Comparison of HbA1c and RT-CGM Outcomes at 3 and 8 Months in Real-Time Continuous Glucose Monitoring and Blood Glucose Monitoring Groups for Participants with C-Peptide ≥0.5 ng/mL
For HbA1c, point estimates, confidence intervals, and P-values were obtained using a mixed-effects linear regression model adjusting for a random site effect. Local HbA1c was included as an auxiliary variable in the model.

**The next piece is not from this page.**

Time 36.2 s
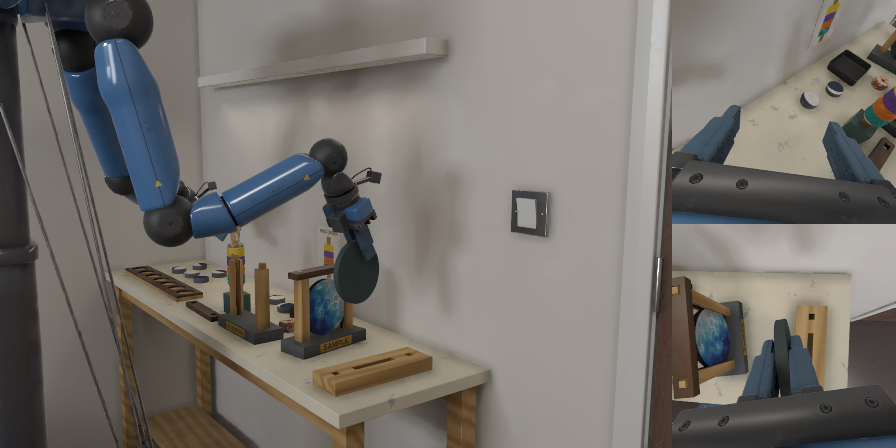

For secondary HbA1c outcomes, point estimates, confidence intervals, and P-values were obtained using a mixed-effects logistic regression model adjusting for baseline glycated hemoglobin and a random site effect. Confidence intervals and nominal (uncorrected) P-values were adjusted for multiple comparisons using the adaptive TST GBH method. All outcomes were prespecified except for HbA1c <8.0%, which was performed post hoc.
For RT-CGM outcomes, point estimates, confidence intervals, and P-values were obtained using a mixed-effects linear regression model adjusting for a random site effect. Confidence intervals and nominal (uncorrected) P-values were adjusted for multiple comparisons using the adaptive TST GBH method.
Winsorized at the 10th and 90th percentiles before reporting summary statistics.
BGM, blood glucose monitoring; HbA1c, hemoglobin A1c; RT-CGM, real-time continuous glucose monitoring; TST GBH, two-stage group Benjamini–Hochberg.
Conclusions
These data demonstrate that RT-CGM use improves glycemic control for participants with T2D who still have residual β-cell production and who are treated with exogenous basal (but not prandial) insulin. The vast majority of participants had residual insulin production, which is in agreement with a previous study assessing C-peptide concentrations in patients with insulin-managed T2D. 11 Results were consistent with a similar subanalysis of the DIAMOND trial 7 and adds to the compendium of evidence showing that RT-CGM is beneficial for patients with insulin-treated type 1 diabetes or T2D, independent of a wide variety of baseline characteristics such as diabetes type, age, baseline HbA1c, education, diabetes numeracy, hypoglycemia awareness status, and residual insulin secretory capacity. Recent commentaries have discussed the need to modify eligibility criteria in coverage policies to include all individuals who could benefit from advanced diabetes technologies, 12 –14 and these findings should further challenge the arbitrary barriers preventing access.
Footnotes
Authors' Contributions
All authors contributed to the preparation of this article.
Acknowledgments
The authors thank Drs. David Price, Sarah Puhr, and John Welsh of Dexcom for comments on early drafts of this article.
Author Disclosure Statement
R.B. and P.C. are employees at the Jaeb Center for Health Research and received grant funding from Dexcom to their institution. T.C.W. and C.C. are employees of Dexcom.
Funding Information
Study funding and study devices were provided by Dexcom, Inc.